The findings were based on a multivariate analysis that adjusted for the influence of age, sex, race, body mass index, and the presence of diabetes.

The presence of macrovesicular steatosis increased the likelihood of finding microvesicular steatosis two- to sixfold.

Also, patients with fibrosis were two to six times more likely to have microvesicular steatosis than were patients without fibrosis.

Microvesicular steatosis was three to four times more likely in the presence of ballooning and five times more likely in the presence of megamitochondria, two markers of cell injury.

No associations were seen between microvesicular steatosis and lobular inflammation or levels of aspartate aminotransferase (AST) or alanine aminotransferase (ALT).

Biopsies for the study were obtained from a consortium of eight clinical research centers and one data coordinating center sponsored by the National Institute of Diabetes and Digestive and Kidney Diseases.

On histology, macrovesicular steatosis is defined by a single, large vacuole of fat that fills up the hepatocyte and displaces the nucleus to the periphery of the cell.

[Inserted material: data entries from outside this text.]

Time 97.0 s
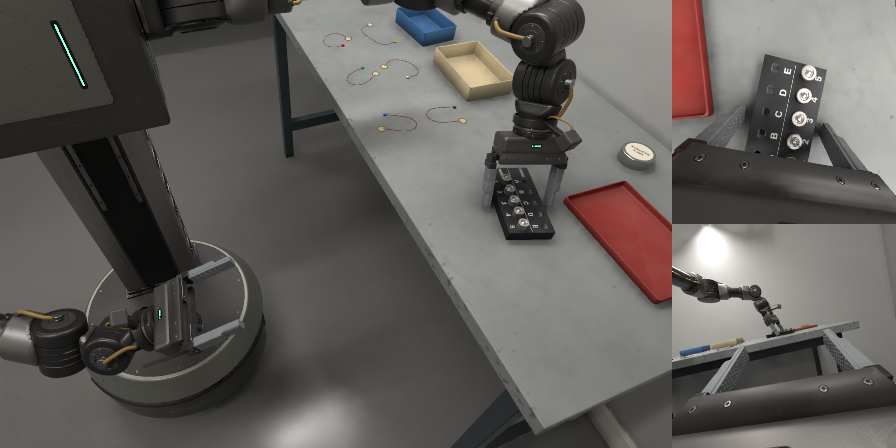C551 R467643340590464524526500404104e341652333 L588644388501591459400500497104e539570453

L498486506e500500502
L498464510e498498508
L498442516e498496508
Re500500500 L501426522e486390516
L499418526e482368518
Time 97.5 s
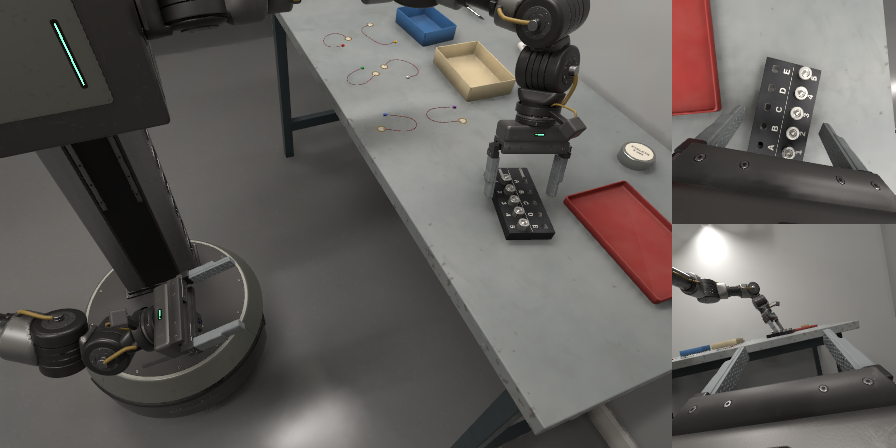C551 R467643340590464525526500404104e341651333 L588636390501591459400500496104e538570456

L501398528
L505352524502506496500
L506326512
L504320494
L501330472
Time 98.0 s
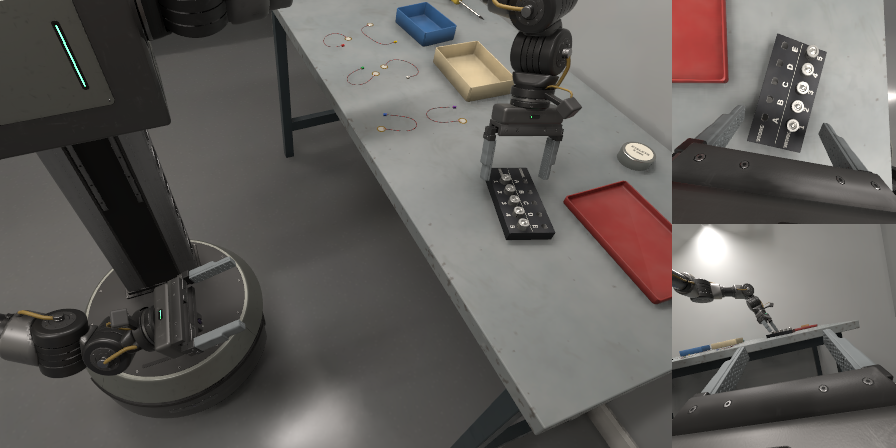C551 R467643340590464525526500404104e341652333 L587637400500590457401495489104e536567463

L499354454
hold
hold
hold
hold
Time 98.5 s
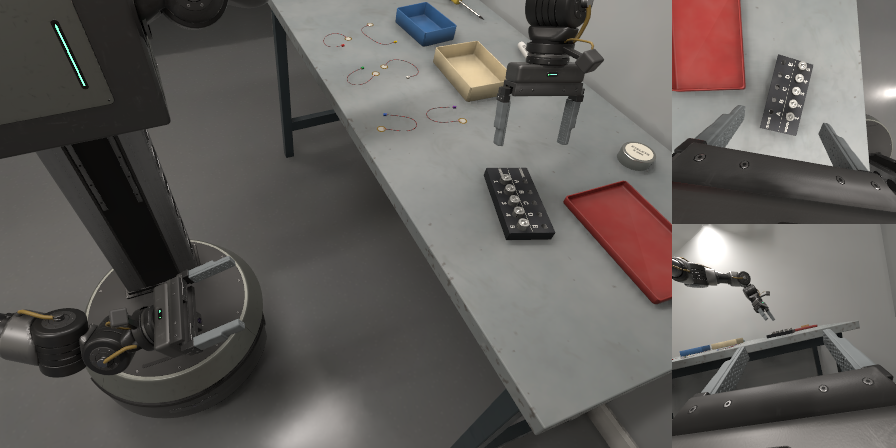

In comparison, the presence of multiple small intracellular lipid droplets with an undisplaced nucleus generally defines microvesicular steatosis, which has been thought to result from impaired mitochondrial beta-oxidation of fatty acids, Dr. Tandra said.

The investigators defined microvesicular steatosis as the presence of “nonzonal contiguous patches of foamy hepatocytes with centrally placed nucleus” on hematoxylin and eosin staining under light microscopy, she added.

“As microvesicular steatosis generally indicates mitochondrial dysfunction, our data support a role for mitochondrial dysfunction in the pathogenesis of nonalcoholic steatohepatitis,” Dr. Tandra said.

More research is needed to clarify the significance of microvesicular steatosis in patients with NAFLD, she added.

Disclosures: Dr. Tandra reported having no conflicts of interest related to the study.

Microvesicular steatosis was significantly associated with histologic indexes denoting severe disease.